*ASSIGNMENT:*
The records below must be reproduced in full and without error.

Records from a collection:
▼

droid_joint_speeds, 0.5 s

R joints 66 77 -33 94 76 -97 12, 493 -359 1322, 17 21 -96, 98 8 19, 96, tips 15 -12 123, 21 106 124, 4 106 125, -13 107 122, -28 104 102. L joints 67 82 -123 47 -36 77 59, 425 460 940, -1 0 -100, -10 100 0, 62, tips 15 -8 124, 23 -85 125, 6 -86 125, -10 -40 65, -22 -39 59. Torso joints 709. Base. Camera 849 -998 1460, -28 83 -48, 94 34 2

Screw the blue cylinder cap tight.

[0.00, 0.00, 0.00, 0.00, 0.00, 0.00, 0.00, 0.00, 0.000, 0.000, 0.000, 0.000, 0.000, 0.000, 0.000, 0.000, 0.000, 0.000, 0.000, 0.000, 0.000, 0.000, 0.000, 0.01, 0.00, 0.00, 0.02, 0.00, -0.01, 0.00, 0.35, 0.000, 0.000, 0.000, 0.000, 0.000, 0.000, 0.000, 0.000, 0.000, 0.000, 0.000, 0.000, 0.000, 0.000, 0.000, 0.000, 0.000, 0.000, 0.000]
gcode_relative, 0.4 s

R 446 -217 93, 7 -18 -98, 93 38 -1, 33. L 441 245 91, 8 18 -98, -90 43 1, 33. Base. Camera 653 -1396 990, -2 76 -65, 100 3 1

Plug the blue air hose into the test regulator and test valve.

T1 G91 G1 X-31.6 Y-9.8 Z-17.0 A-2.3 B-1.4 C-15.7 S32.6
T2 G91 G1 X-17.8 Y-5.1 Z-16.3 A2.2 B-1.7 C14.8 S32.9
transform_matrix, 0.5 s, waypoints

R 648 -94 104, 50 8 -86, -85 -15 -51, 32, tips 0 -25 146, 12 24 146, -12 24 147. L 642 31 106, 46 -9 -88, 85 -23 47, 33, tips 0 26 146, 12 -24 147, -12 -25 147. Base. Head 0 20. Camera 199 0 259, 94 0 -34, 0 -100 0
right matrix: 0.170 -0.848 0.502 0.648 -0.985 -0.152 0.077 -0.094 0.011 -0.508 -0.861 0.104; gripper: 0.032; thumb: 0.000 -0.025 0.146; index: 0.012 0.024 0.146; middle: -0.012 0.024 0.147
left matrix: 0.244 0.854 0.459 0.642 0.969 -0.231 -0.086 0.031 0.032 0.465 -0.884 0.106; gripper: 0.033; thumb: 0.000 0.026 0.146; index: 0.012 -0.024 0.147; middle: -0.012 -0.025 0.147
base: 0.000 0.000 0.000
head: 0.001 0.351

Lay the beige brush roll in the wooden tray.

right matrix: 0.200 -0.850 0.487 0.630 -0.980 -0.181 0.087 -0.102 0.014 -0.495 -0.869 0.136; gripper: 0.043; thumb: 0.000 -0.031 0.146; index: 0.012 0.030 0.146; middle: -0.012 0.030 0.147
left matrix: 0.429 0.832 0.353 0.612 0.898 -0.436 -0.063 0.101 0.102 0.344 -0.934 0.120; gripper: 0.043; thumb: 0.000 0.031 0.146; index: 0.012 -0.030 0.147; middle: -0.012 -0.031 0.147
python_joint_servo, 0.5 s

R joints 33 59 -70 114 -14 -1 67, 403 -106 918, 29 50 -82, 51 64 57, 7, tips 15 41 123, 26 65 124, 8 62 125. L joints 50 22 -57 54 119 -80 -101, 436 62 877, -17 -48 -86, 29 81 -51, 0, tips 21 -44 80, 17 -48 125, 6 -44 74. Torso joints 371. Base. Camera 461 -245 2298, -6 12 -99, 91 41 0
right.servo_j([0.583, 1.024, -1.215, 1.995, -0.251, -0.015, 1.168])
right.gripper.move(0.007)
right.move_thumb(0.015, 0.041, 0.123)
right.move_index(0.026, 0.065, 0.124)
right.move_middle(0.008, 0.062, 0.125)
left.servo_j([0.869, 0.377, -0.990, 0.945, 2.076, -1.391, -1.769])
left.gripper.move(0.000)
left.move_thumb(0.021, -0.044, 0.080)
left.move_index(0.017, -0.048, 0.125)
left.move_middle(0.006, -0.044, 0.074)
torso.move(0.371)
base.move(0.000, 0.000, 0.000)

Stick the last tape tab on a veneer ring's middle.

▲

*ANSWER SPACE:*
droid_joint_speeds, 0.5 s

R joints 66 77 -33 94 76 -97 12, 493 -359 1322, 17 21 -96, 98 8 19, 96, tips 15 -12 123, 21 106 124, 4 106 125, -13 107 122, -28 104 102. L joints 67 82 -123 47 -36 77 59, 425 460 940, -1 0 -100, -10 100 0, 62, tips 15 -8 124, 23 -85 125, 6 -86 125, -10 -40 65, -22 -39 59. Torso joints 709. Base. Camera 849 -998 1460, -28 83 -48, 94 34 2

Screw the blue cylinder cap tight.

[0.00, 0.00, 0.00, 0.00, 0.00, 0.00, 0.00, 0.00, 0.000, 0.000, 0.000, 0.000, 0.000, 0.000, 0.000, 0.000, 0.000, 0.000, 0.000, 0.000, 0.000, 0.000, 0.000, 0.01, 0.00, 0.00, 0.02, 0.00, -0.01, 0.00, 0.35, 0.000, 0.000, 0.000, 0.000, 0.000, 0.000, 0.000, 0.000, 0.000, 0.000, 0.000, 0.000, 0.000, 0.000, 0.000, 0.000, 0.000, 0.000, 0.000]
gcode_relative, 0.4 s

R 446 -217 93, 7 -18 -98, 93 38 -1, 33. L 441 245 91, 8 18 -98, -90 43 1, 33. Base. Camera 653 -1396 990, -2 76 -65, 100 3 1

Plug the blue air hose into the test regulator and test valve.

T1 G91 G1 X-31.6 Y-9.8 Z-17.0 A-2.3 B-1.4 C-15.7 S32.6
T2 G91 G1 X-17.8 Y-5.1 Z-16.3 A2.2 B-1.7 C14.8 S32.9
transform_matrix, 0.5 s, waypoints

R 648 -94 104, 50 8 -86, -85 -15 -51, 32, tips 0 -25 146, 12 24 146, -12 24 147. L 642 31 106, 46 -9 -88, 85 -23 47, 33, tips 0 26 146, 12 -24 147, -12 -25 147. Base. Head 0 20. Camera 199 0 259, 94 0 -34, 0 -100 0
right matrix: 0.170 -0.848 0.502 0.648 -0.985 -0.152 0.077 -0.094 0.011 -0.508 -0.861 0.104; gripper: 0.032; thumb: 0.000 -0.025 0.146; index: 0.012 0.024 0.146; middle: -0.012 0.024 0.147
left matrix: 0.244 0.854 0.459 0.642 0.969 -0.231 -0.086 0.031 0.032 0.465 -0.884 0.106; gripper: 0.033; thumb: 0.000 0.026 0.146; index: 0.012 -0.024 0.147; middle: -0.012 -0.025 0.147
base: 0.000 0.000 0.000
head: 0.001 0.351

Lay the beige brush roll in the wooden tray.

right matrix: 0.200 -0.850 0.487 0.630 -0.980 -0.181 0.087 -0.102 0.014 -0.495 -0.869 0.136; gripper: 0.043; thumb: 0.000 -0.031 0.146; index: 0.012 0.030 0.146; middle: -0.012 0.030 0.147
left matrix: 0.429 0.832 0.353 0.612 0.898 -0.436 -0.063 0.101 0.102 0.344 -0.934 0.120; gripper: 0.043; thumb: 0.000 0.031 0.146; index: 0.012 -0.030 0.147; middle: -0.012 -0.031 0.147
python_joint_servo, 0.5 s

R joints 33 59 -70 114 -14 -1 67, 403 -106 918, 29 50 -82, 51 64 57, 7, tips 15 41 123, 26 65 124, 8 62 125. L joints 50 22 -57 54 119 -80 -101, 436 62 877, -17 -48 -86, 29 81 -51, 0, tips 21 -44 80, 17 -48 125, 6 -44 74. Torso joints 371. Base. Camera 461 -245 2298, -6 12 -99, 91 41 0
right.servo_j([0.583, 1.024, -1.215, 1.995, -0.251, -0.015, 1.168])
right.gripper.move(0.007)
right.move_thumb(0.015, 0.041, 0.123)
right.move_index(0.026, 0.065, 0.124)
right.move_middle(0.008, 0.062, 0.125)
left.servo_j([0.869, 0.377, -0.990, 0.945, 2.076, -1.391, -1.769])
left.gripper.move(0.000)
left.move_thumb(0.021, -0.044, 0.080)
left.move_index(0.017, -0.048, 0.125)
left.move_middle(0.006, -0.044, 0.074)
torso.move(0.371)
base.move(0.000, 0.000, 0.000)

Stick the last tape tab on a veneer ring's middle.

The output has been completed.